Foxconn, the world’s biggest contract electronics manufacturer, has gone beyond assembling low-margin Apple iPhones to making AI servers for Nvidia, electric vehicles and robotics.
The Taiwanese firm has seen server sales skyrocket, reducing its dependency on smartphones.
Foxconn, also known as Hon Hai Precision Industry, said net profit in the third quarter rose 17% year-on-year to NT$57.67 billion (US$1.9 billion).
That beat an average forecast of NT$50.95 billion, according to a Bloomberg News survey of analysts.
Revenue in the three-month period increased 11% year-on-year to NT$2.06 trillion.

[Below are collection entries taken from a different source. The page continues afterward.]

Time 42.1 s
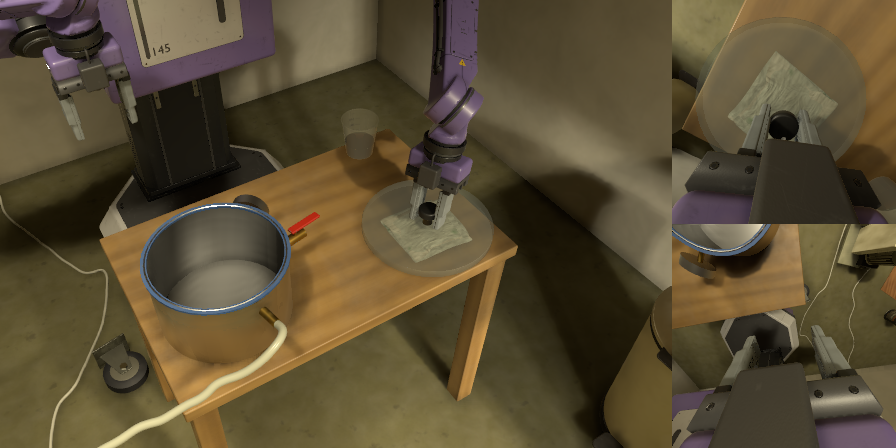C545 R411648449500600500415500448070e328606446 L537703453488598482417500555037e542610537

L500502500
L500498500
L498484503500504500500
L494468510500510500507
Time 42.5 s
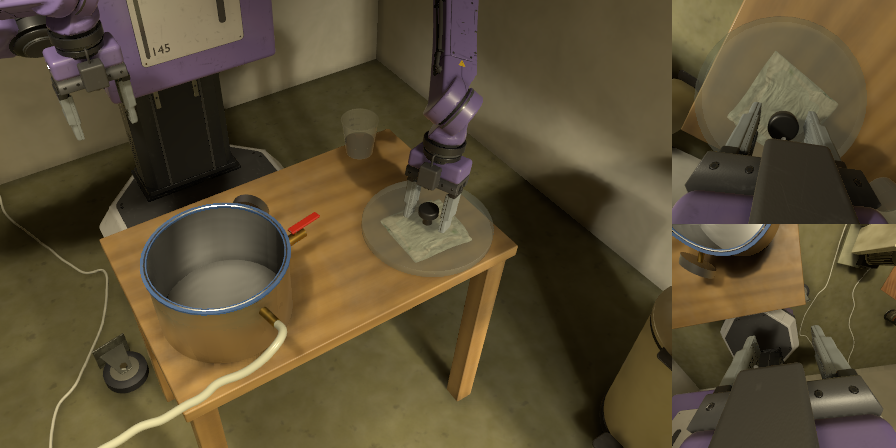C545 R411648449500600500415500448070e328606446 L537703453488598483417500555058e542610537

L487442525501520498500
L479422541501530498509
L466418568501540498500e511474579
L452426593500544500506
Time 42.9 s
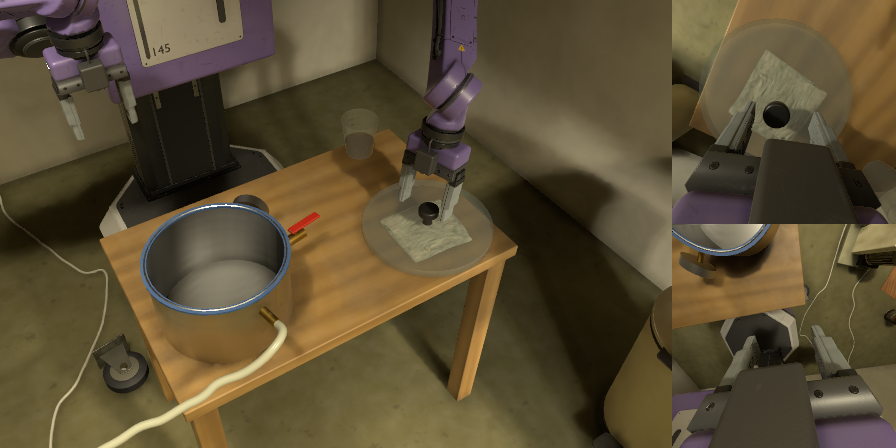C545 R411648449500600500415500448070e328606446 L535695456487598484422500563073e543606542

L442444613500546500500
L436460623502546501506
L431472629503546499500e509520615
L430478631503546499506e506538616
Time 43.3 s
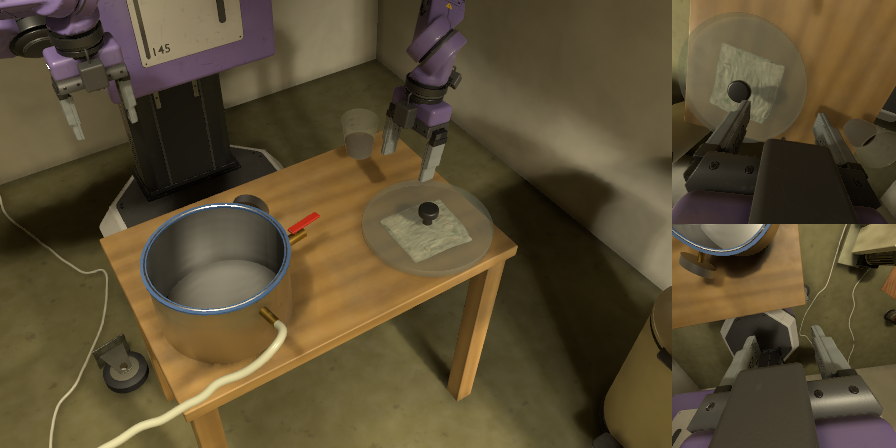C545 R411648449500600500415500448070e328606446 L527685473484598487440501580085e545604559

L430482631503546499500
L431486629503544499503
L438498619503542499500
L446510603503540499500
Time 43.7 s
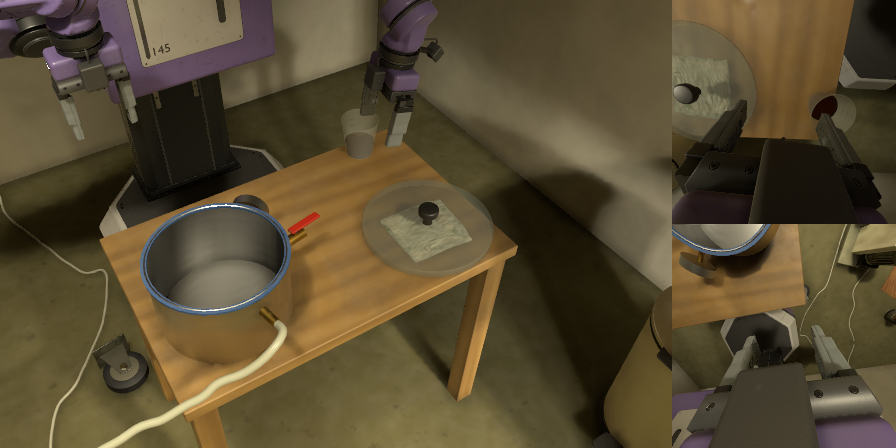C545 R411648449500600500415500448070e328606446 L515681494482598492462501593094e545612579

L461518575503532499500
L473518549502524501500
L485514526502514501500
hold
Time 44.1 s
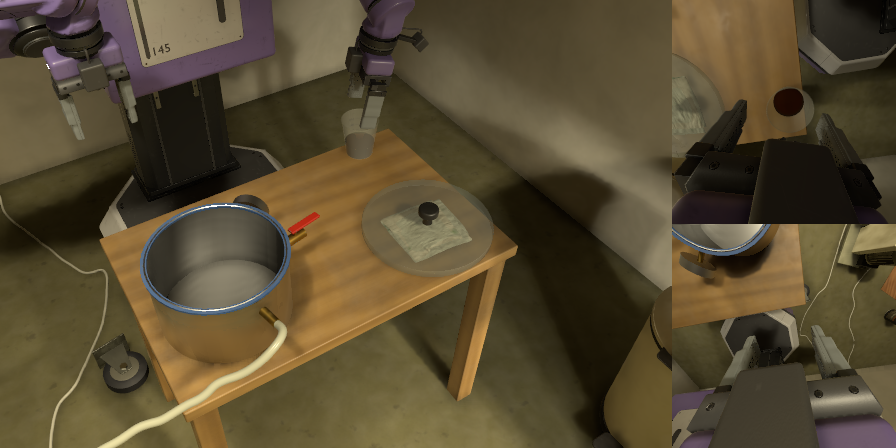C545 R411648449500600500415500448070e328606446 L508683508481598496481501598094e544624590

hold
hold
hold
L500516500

AI-related spending is soaring worldwide, and is expected to reach approximately US$1.5 trillion by 2025, according to US research firm Gartner, and over US$2 trillion in 2026 – nearly two percent of global GDP.
Soaring tech share valuations have fed concerns of an AI market bubble that could eventually burst, like the dot-com boom that imploded at the turn of the millennium.
Bloomberg said ahead of the results that subdued consumer sentiment and unfavourable exchange rates may have weighed on smart consumer electronics and computing.
Cloud and networking products were expected to lead revenue gains on the back of strong demand for AI servers, as US tech giants pour billions of dollars into data centres.